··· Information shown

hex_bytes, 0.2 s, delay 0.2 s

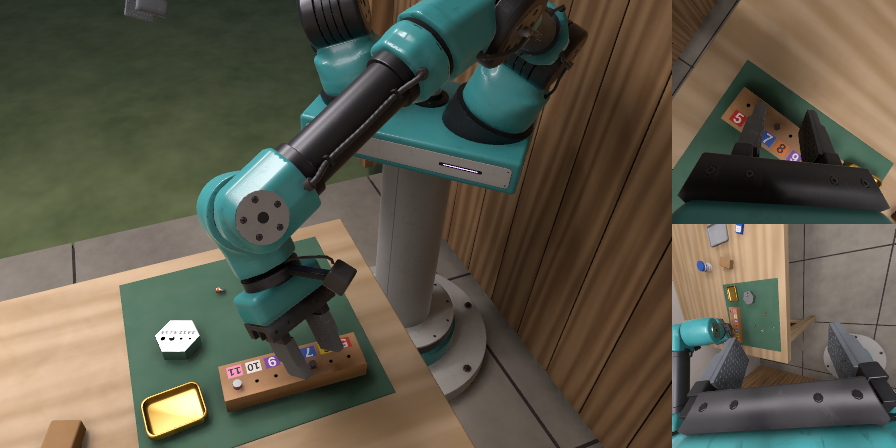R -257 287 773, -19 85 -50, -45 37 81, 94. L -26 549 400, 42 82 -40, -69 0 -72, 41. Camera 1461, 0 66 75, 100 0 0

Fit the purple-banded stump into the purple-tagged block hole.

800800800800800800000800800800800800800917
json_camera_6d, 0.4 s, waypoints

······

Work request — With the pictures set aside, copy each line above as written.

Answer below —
hex_bytes, 0.2 s, delay 0.2 s

R -257 287 773, -19 85 -50, -45 37 81, 94. L -26 549 400, 42 82 -40, -69 0 -72, 41. Camera 1461, 0 66 75, 100 0 0

Fit the purple-banded stump into the purple-tagged block hole.

800800800800800800000800800800800800800917
json_camera_6d, 0.4 s, waypoints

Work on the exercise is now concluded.